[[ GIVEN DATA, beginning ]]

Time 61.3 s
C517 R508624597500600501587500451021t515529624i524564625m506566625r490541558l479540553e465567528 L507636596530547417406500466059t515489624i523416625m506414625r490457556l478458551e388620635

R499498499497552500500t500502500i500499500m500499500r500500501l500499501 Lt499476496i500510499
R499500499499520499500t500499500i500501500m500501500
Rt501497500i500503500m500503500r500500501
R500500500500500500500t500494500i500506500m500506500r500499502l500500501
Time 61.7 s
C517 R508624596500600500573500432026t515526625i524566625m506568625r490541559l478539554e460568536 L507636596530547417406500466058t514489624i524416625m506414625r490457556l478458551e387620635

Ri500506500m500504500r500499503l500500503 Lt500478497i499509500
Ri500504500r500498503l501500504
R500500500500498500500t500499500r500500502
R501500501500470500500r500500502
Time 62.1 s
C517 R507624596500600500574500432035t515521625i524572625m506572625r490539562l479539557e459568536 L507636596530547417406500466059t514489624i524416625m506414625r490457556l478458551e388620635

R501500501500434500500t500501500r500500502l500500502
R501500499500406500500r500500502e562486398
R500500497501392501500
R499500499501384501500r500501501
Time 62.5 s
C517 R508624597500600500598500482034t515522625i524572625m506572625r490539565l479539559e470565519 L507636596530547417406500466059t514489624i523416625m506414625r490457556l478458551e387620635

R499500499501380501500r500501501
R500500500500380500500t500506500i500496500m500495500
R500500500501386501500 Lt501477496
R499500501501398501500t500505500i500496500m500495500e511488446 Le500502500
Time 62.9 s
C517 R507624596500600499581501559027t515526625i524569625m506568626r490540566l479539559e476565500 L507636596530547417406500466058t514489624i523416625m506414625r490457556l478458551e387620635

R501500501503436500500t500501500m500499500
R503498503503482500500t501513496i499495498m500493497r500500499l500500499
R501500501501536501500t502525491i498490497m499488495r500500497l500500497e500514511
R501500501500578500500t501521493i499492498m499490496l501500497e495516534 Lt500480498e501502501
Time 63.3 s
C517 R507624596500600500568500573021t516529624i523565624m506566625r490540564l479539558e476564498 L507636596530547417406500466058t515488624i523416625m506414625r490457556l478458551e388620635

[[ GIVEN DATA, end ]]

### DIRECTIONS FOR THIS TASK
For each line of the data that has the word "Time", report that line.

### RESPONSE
Time 61.3 s
Time 61.7 s
Time 62.1 s
Time 62.5 s
Time 62.9 s
Time 63.3 s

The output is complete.